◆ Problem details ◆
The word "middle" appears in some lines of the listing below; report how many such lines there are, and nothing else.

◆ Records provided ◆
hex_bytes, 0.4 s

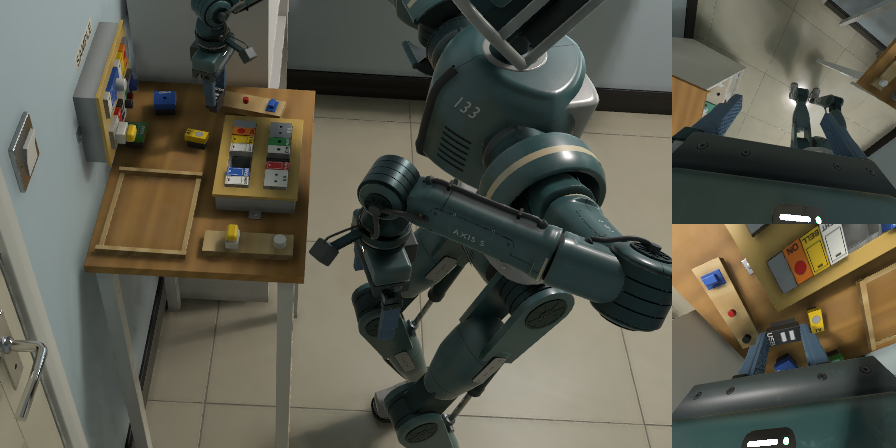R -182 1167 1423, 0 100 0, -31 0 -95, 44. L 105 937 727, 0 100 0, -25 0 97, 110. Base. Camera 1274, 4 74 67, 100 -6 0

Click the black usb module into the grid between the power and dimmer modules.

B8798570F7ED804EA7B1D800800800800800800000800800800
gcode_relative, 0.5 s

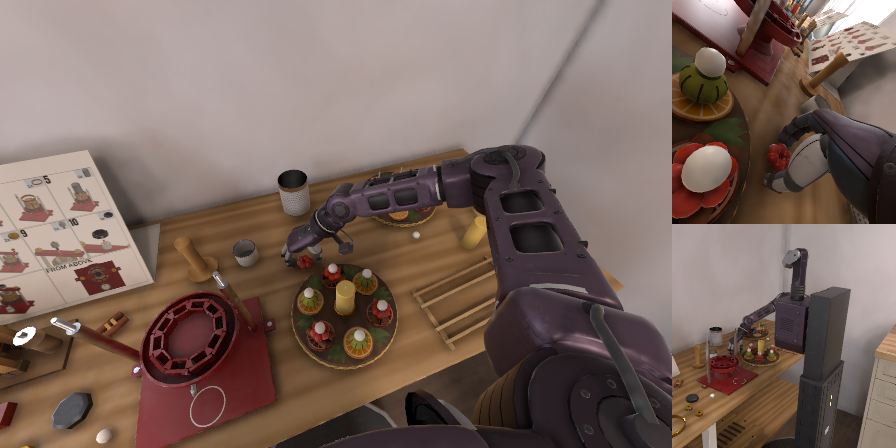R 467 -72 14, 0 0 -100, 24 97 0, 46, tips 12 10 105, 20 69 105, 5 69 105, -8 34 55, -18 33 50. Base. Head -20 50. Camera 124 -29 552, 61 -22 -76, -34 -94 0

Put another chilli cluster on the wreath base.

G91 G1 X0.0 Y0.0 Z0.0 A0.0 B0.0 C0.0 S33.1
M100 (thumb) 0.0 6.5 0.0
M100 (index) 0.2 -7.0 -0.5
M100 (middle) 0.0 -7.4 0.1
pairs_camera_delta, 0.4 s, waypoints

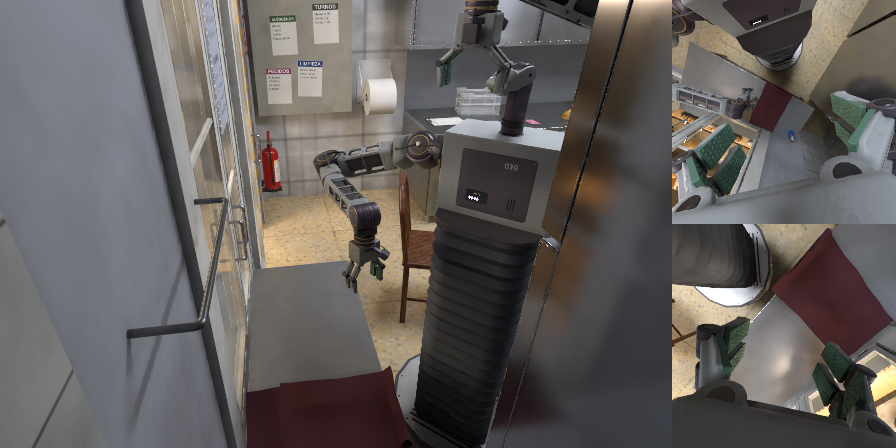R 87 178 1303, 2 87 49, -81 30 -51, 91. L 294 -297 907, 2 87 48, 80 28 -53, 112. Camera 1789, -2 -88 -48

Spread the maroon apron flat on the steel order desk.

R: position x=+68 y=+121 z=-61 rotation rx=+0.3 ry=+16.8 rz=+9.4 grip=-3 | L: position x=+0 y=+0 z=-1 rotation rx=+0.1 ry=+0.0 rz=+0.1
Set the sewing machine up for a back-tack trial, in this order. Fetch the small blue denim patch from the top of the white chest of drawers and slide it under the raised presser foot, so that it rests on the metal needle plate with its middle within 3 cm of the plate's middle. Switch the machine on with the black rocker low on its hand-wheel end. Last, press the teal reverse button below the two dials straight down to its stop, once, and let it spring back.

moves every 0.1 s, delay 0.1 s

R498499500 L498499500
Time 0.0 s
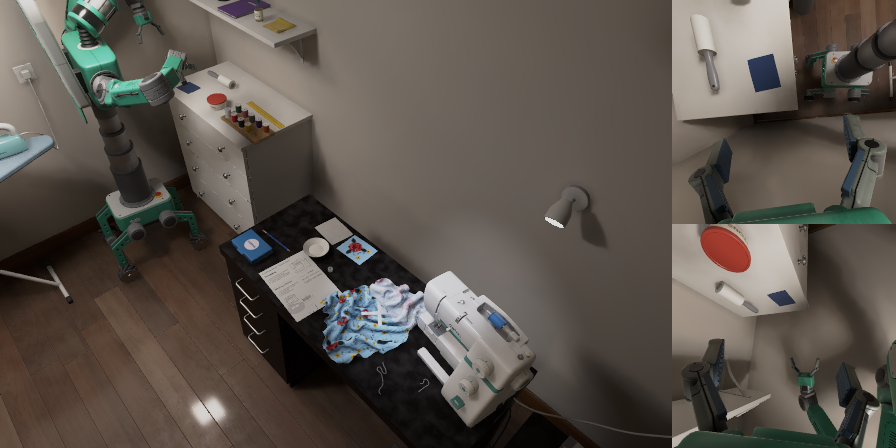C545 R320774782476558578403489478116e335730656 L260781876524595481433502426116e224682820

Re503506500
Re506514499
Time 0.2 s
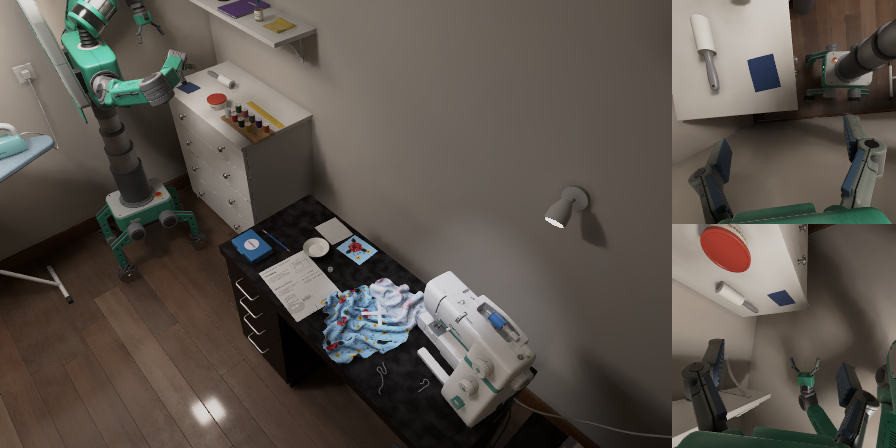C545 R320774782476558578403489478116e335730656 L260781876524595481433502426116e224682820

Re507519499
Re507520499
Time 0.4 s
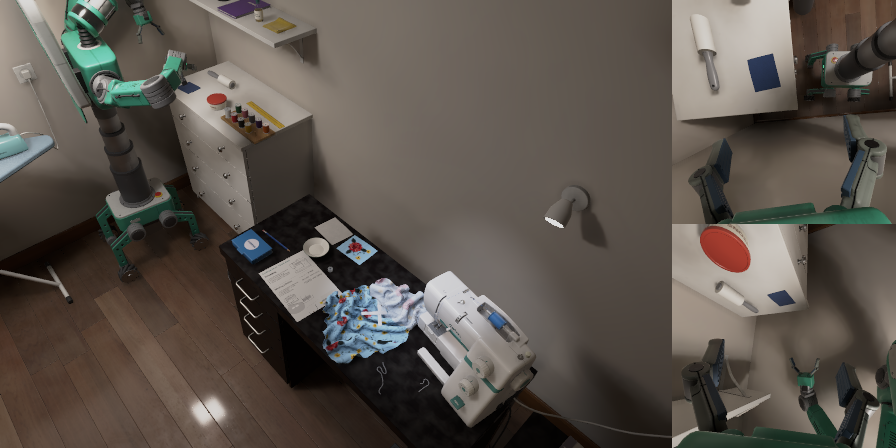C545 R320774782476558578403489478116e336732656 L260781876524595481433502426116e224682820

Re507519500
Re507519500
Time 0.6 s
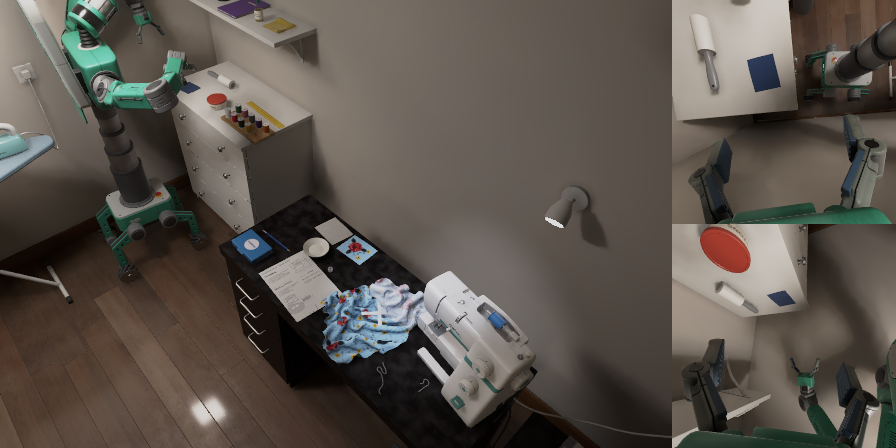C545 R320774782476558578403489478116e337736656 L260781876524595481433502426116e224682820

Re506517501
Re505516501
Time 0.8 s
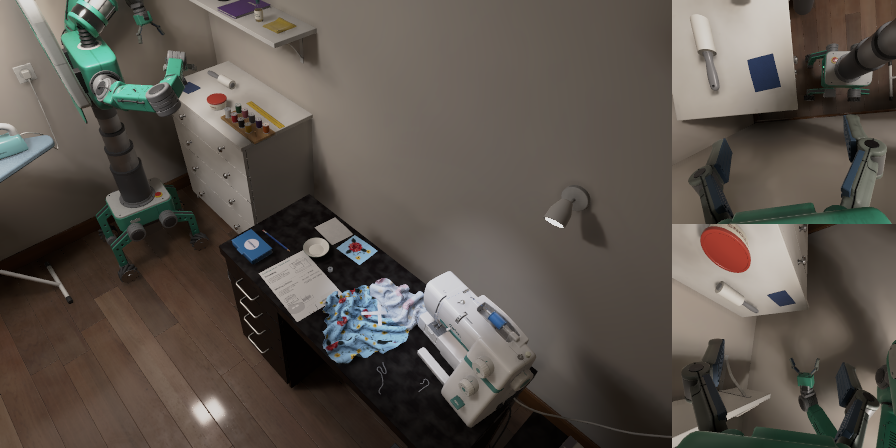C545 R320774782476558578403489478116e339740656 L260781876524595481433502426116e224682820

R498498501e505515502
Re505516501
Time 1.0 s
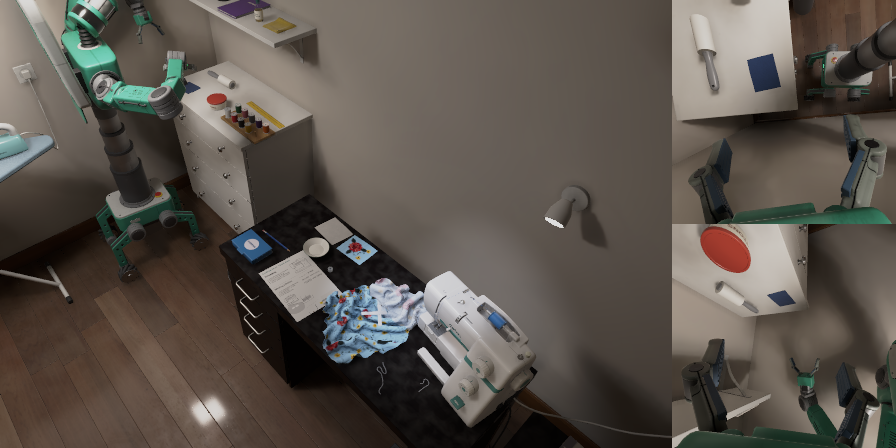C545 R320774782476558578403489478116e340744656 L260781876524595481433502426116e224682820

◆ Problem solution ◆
2